Late Breaking News
Army Announces PTSD Review
WASHINGTON—The Army announced it will conduct a service-wide review of soldier behavioral health diagnoses and evaluations.
Earlier this year, the Army announced that it reviewing a number of behavioral health diagnoses at Madigan Army Medical Center after some soldiers had argued that their PTSD diagnoses were changed so that they would qualify for a lesser amount in disability compensation. That review is still ongoing, but the Army said it has already found that the original PTSD diagnoses were more accurate in some instances.
The new review launched will examine diagnoses and evaluations made at all of the Army’s medical facilities.
“We owe it to every soldier to ensure that he or she receives the care they need and deserve,” said Secretary of the Army John McHugh in a statement. “Just as our behavioral health professionals are committed to providing the best possible care, we, too, must ensure that our processes and procedures are thorough, fair and conducted in accordance with appropriate, consistent medical standards.”

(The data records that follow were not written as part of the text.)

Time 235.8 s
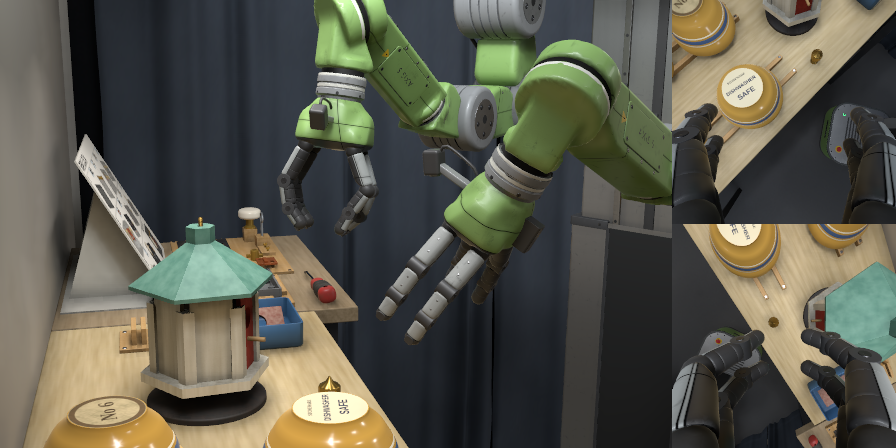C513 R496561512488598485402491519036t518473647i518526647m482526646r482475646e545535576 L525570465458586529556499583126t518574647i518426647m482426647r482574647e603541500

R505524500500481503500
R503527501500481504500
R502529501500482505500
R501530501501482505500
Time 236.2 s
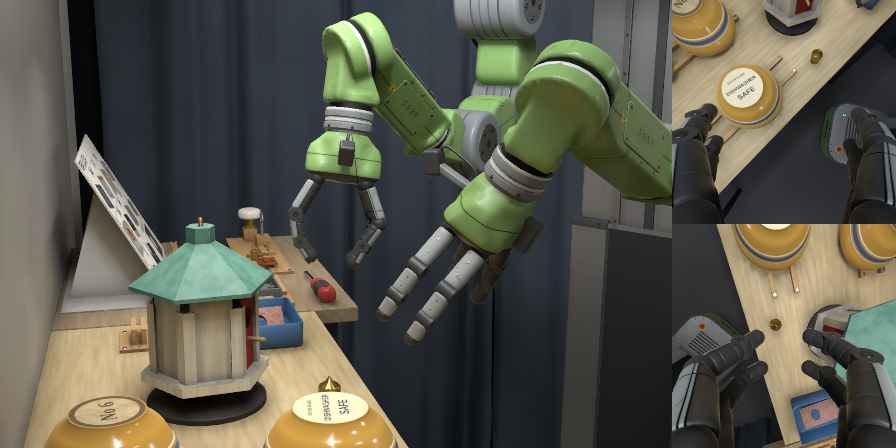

Chief of Staff Raymond T. Odierno said in a statement that in addition to reviewing behavioral health diagnoses, officials “will develop a detailed action plan to identify, analyze and, if needed, correct behavioral health policy, procedure or programmatic issues in the Army’s implementation of these vital systems.”
Sen. Patty Murray, chairman of the Senate Veterans Affairs Committee, said in a statement in response to the Army-wide review that the Army realizes it has “a nationwide, systematic problem on their hands.”
“I credit them with taking action, but it will be essential that this vast and truly historic review is done the right way. That means continued engagement from Army leadership at the highest levels, prompt attention to the problems of servicemembers identified during the review, and not only the identification of problems but quick action to implement and enforce solutions,” she said.